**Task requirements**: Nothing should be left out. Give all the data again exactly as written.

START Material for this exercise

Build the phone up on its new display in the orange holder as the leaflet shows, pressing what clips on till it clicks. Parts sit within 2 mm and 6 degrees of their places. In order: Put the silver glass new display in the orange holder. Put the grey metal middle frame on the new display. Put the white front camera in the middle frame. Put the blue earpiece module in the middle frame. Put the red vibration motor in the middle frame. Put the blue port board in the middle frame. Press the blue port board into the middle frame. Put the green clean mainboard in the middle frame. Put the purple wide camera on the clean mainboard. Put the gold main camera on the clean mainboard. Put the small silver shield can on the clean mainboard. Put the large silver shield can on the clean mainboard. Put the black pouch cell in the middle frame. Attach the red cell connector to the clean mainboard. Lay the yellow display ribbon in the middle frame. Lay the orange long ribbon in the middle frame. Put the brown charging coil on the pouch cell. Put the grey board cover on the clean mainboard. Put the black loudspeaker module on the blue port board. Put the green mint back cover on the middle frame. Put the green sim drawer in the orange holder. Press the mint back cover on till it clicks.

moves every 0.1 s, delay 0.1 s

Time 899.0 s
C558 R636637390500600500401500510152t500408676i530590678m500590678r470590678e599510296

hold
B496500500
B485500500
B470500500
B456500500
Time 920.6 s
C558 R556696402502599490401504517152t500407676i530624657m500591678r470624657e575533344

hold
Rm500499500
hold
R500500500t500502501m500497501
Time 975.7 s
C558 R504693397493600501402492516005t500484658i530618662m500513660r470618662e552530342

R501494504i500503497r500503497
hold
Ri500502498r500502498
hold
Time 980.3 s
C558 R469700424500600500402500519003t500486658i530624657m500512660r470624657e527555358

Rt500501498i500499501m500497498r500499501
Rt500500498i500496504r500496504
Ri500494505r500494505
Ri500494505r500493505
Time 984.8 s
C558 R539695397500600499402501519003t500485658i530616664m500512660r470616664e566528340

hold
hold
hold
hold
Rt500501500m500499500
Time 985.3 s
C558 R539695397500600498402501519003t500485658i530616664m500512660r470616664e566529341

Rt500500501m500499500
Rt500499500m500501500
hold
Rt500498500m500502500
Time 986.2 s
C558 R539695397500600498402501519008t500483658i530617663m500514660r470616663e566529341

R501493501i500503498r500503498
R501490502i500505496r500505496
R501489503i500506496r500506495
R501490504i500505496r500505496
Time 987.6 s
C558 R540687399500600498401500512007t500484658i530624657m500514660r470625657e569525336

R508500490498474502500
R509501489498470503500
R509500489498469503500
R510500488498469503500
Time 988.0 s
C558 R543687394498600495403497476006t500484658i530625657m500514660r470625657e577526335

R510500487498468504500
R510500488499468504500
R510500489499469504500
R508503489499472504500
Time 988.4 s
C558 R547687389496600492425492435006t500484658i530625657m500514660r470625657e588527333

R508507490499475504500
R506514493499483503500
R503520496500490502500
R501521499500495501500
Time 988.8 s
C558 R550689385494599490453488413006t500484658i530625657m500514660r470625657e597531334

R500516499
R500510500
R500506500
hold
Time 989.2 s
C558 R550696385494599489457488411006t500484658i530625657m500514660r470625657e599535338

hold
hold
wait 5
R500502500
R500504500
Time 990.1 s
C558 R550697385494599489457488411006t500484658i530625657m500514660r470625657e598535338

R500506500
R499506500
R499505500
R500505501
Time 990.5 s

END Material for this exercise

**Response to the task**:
Build the phone up on its new display in the orange holder as the leaflet shows, pressing what clips on till it clicks. Parts sit within 2 mm and 6 degrees of their places. In order: Put the silver glass new display in the orange holder. Put the grey metal middle frame on the new display. Put the white front camera in the middle frame. Put the blue earpiece module in the middle frame. Put the red vibration motor in the middle frame. Put the blue port board in the middle frame. Press the blue port board into the middle frame. Put the green clean mainboard in the middle frame. Put the purple wide camera on the clean mainboard. Put the gold main camera on the clean mainboard. Put the small silver shield can on the clean mainboard. Put the large silver shield can on the clean mainboard. Put the black pouch cell in the middle frame. Attach the red cell connector to the clean mainboard. Lay the yellow display ribbon in the middle frame. Lay the orange long ribbon in the middle frame. Put the brown charging coil on the pouch cell. Put the grey board cover on the clean mainboard. Put the black loudspeaker module on the blue port board. Put the green mint back cover on the middle frame. Put the green sim drawer in the orange holder. Press the mint back cover on till it clicks.

moves every 0.1 s, delay 0.1 s

Time 899.0 s
C558 R636637390500600500401500510152t500408676i530590678m500590678r470590678e599510296

hold
B496500500
B485500500
B470500500
B456500500
Time 920.6 s
C558 R556696402502599490401504517152t500407676i530624657m500591678r470624657e575533344

hold
Rm500499500
hold
R500500500t500502501m500497501
Time 975.7 s
C558 R504693397493600501402492516005t500484658i530618662m500513660r470618662e552530342

R501494504i500503497r500503497
hold
Ri500502498r500502498
hold
Time 980.3 s
C558 R469700424500600500402500519003t500486658i530624657m500512660r470624657e527555358

Rt500501498i500499501m500497498r500499501
Rt500500498i500496504r500496504
Ri500494505r500494505
Ri500494505r500493505
Time 984.8 s
C558 R539695397500600499402501519003t500485658i530616664m500512660r470616664e566528340

hold
hold
hold
hold
Rt500501500m500499500
Time 985.3 s
C558 R539695397500600498402501519003t500485658i530616664m500512660r470616664e566529341

Rt500500501m500499500
Rt500499500m500501500
hold
Rt500498500m500502500
Time 986.2 s
C558 R539695397500600498402501519008t500483658i530617663m500514660r470616663e566529341

R501493501i500503498r500503498
R501490502i500505496r500505496
R501489503i500506496r500506495
R501490504i500505496r500505496
Time 987.6 s
C558 R540687399500600498401500512007t500484658i530624657m500514660r470625657e569525336

R508500490498474502500
R509501489498470503500
R509500489498469503500
R510500488498469503500
Time 988.0 s
C558 R543687394498600495403497476006t500484658i530625657m500514660r470625657e577526335

R510500487498468504500
R510500488499468504500
R510500489499469504500
R508503489499472504500
Time 988.4 s
C558 R547687389496600492425492435006t500484658i530625657m500514660r470625657e588527333

R508507490499475504500
R506514493499483503500
R503520496500490502500
R501521499500495501500
Time 988.8 s
C558 R550689385494599490453488413006t500484658i530625657m500514660r470625657e597531334

R500516499
R500510500
R500506500
hold
Time 989.2 s
C558 R550696385494599489457488411006t500484658i530625657m500514660r470625657e599535338

hold
hold
wait 5
R500502500
R500504500
Time 990.1 s
C558 R550697385494599489457488411006t500484658i530625657m500514660r470625657e598535338

R500506500
R499506500
R499505500
R500505501
Time 990.5 s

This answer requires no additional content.